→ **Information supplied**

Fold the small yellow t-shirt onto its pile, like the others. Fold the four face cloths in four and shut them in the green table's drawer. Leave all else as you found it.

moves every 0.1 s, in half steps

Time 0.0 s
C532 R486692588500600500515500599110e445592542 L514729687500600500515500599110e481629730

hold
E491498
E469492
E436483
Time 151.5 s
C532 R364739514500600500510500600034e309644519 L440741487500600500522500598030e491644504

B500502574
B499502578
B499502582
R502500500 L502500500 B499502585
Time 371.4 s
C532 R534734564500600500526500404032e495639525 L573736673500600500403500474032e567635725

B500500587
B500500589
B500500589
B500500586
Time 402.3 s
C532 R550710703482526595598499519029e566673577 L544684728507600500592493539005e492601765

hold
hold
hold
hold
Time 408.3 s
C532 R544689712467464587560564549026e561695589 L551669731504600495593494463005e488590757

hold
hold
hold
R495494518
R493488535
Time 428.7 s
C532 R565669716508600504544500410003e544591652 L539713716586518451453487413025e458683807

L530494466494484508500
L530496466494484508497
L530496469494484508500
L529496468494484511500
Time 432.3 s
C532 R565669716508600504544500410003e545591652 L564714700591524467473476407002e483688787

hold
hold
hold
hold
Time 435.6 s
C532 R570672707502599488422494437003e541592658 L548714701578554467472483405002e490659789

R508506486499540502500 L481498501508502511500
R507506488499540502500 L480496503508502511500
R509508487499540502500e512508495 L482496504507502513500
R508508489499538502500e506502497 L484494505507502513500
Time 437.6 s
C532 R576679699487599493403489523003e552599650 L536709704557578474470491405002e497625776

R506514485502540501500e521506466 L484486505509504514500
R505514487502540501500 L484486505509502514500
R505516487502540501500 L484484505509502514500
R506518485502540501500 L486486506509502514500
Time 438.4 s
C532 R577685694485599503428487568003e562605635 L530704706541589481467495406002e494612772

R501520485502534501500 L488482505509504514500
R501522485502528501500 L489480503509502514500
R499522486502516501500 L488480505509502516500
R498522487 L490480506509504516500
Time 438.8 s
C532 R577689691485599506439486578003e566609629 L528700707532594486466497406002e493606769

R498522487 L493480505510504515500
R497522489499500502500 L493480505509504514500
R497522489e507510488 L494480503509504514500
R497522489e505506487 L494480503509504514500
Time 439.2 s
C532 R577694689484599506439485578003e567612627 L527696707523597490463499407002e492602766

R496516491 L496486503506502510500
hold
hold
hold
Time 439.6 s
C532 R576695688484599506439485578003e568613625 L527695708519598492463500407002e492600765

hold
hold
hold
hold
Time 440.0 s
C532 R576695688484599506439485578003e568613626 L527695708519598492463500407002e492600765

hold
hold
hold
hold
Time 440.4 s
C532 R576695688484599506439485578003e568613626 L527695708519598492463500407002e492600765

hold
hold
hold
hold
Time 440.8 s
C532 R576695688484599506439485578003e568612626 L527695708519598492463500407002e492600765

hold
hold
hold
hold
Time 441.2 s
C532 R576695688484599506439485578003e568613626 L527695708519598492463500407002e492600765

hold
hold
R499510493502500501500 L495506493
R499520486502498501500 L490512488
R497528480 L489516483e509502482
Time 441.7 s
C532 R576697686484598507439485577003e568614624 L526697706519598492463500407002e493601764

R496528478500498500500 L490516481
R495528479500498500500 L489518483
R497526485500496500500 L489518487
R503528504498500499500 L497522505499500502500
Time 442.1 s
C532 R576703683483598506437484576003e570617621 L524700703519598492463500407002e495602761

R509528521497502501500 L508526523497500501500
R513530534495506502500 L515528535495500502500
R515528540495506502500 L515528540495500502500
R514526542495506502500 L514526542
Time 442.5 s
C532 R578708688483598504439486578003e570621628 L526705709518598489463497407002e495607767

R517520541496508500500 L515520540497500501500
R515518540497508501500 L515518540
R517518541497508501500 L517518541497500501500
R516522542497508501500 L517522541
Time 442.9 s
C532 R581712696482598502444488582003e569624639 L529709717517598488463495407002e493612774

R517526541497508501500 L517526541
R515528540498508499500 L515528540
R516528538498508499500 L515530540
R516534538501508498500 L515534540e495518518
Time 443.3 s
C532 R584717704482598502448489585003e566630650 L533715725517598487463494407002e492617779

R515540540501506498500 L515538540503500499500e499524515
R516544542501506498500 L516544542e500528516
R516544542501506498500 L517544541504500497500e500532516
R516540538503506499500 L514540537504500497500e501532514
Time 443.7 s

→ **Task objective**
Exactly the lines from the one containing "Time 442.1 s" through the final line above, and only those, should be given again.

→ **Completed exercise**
Time 442.1 s
C532 R576703683483598506437484576003e570617621 L524700703519598492463500407002e495602761

R509528521497502501500 L508526523497500501500
R513530534495506502500 L515528535495500502500
R515528540495506502500 L515528540495500502500
R514526542495506502500 L514526542
Time 442.5 s
C532 R578708688483598504439486578003e570621628 L526705709518598489463497407002e495607767

R517520541496508500500 L515520540497500501500
R515518540497508501500 L515518540
R517518541497508501500 L517518541497500501500
R516522542497508501500 L517522541
Time 442.9 s
C532 R581712696482598502444488582003e569624639 L529709717517598488463495407002e493612774

R517526541497508501500 L517526541
R515528540498508499500 L515528540
R516528538498508499500 L515530540
R516534538501508498500 L515534540e495518518
Time 443.3 s
C532 R584717704482598502448489585003e566630650 L533715725517598487463494407002e492617779

R515540540501506498500 L515538540503500499500e499524515
R516544542501506498500 L516544542e500528516
R516544542501506498500 L517544541504500497500e500532516
R516540538503506499500 L514540537504500497500e501532514
Time 443.7 s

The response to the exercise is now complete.